The newspaper’s request did not seek patient-specific information, and at the request of DHS, it excluded employers with 25 or fewer employees because in smaller work groups it would be easy to narrow down the data to individuals.

DHS assembled the data and prepared to release it Oct. 2, 2020, after informing Wisconsin Manufacturers & Commerce (WMC) of its plans. WMC, along with chambers of commerce in Muskego and New Berlin, sued to block the release, arguing that the data came from “protected confidential health care information that cannot be released without the informed consent of each individual” under the state’s medical privacy law.

A Waukesha County circuit judge blocked the release with a temporary restraining order, and granted WMC and the two chambers a temporary injunction against the release of the data. After the Journal Sentinel and the Evers administration appealed, the Appeals Court reversed the lower court’s order and ordered the case dismissed. That order was stayed and the case was appealed to the Wisconsin Supreme Court.

Much of the argument Monday focused on whether WMC and the chambers had any basis for suing in the first place.
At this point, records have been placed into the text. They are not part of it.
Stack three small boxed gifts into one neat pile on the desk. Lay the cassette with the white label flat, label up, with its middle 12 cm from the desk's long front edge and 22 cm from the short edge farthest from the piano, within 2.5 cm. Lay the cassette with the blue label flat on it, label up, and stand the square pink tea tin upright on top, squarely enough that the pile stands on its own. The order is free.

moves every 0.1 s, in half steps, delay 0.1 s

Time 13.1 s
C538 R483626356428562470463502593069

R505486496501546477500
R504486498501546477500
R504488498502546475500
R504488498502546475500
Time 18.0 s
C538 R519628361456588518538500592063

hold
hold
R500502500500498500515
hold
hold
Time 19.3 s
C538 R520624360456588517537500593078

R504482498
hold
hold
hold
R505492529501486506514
A 2003 law put new limits on the ability of outside individuals to block the release of government records in Wisconsin. When the lawyer for the three business groups, Scott Rosenow, outlined their objective to get the courts to declare that releasing the records would violate medical privacy, Justice Patience Roggensack asked, “but is that WMC’s claim to make?”
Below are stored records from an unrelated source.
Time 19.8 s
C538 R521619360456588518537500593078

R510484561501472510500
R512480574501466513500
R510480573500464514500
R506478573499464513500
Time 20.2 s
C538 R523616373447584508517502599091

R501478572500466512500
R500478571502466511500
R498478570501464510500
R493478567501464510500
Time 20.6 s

Rosenow asserted that the organizations’ member businesses have the right to sue “if a record is released and the release harms them.” Those member businesses also have a right as state taxpayers to challenge the release, the lawyer said.

Justice Brian Hagedorn questioned that claim, suggesting it had such a broad reach that it “seems like a very different kind of doctrine than has ever been recognized by our courts.”
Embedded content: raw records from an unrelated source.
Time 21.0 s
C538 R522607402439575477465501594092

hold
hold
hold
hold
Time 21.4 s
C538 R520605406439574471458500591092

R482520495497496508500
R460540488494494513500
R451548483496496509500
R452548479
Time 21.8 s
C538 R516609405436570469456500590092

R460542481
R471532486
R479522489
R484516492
The original lawsuit, which is still pending, has been amended to include private citizens. Justice Rebecca Bradley suggested that because of that amendment, the appeal and even Monday’s Supreme Court argument were “not the best use of appellate resources.” But Clayton P. Kawski, arguing for the Evers administration, said that individuals could not demand a statewide injunction on the release of the data, just for their own records.

Whether the information that DHS planned to release was covered by the state’s medical privacy law was clouded in Monday’s argument, however. The justices didn’t directly grapple with that question, but it was close to the surface through much of the debate.

Justice Rebecca Dallet rejected the assumption that the information DHS was planning to release should be counted as protected patient health care records. Questioning Rosenow, she described it as “a summary document with no names and with the numbers” of COVID cases and contacts at an identified employer. “How does that meet the definition?”

The state “must treat those records as patient health care records,” Rosenow asserted.
The question returned during arguments by the lawyer for the administration. “These are not patient health care records,” said Kawski, a Wisconsin assistant attorney general.

“I mean, they are indirectly, aren’t they?” replied Chief Justice Annette Ziegler. “Without knowing that person had COVID, or was around someone who had COVID, that can’t become usable information to DHS.”

Kawski reiterated: “Our position is that the records that were proposed to be disclosed are not patient health care records.”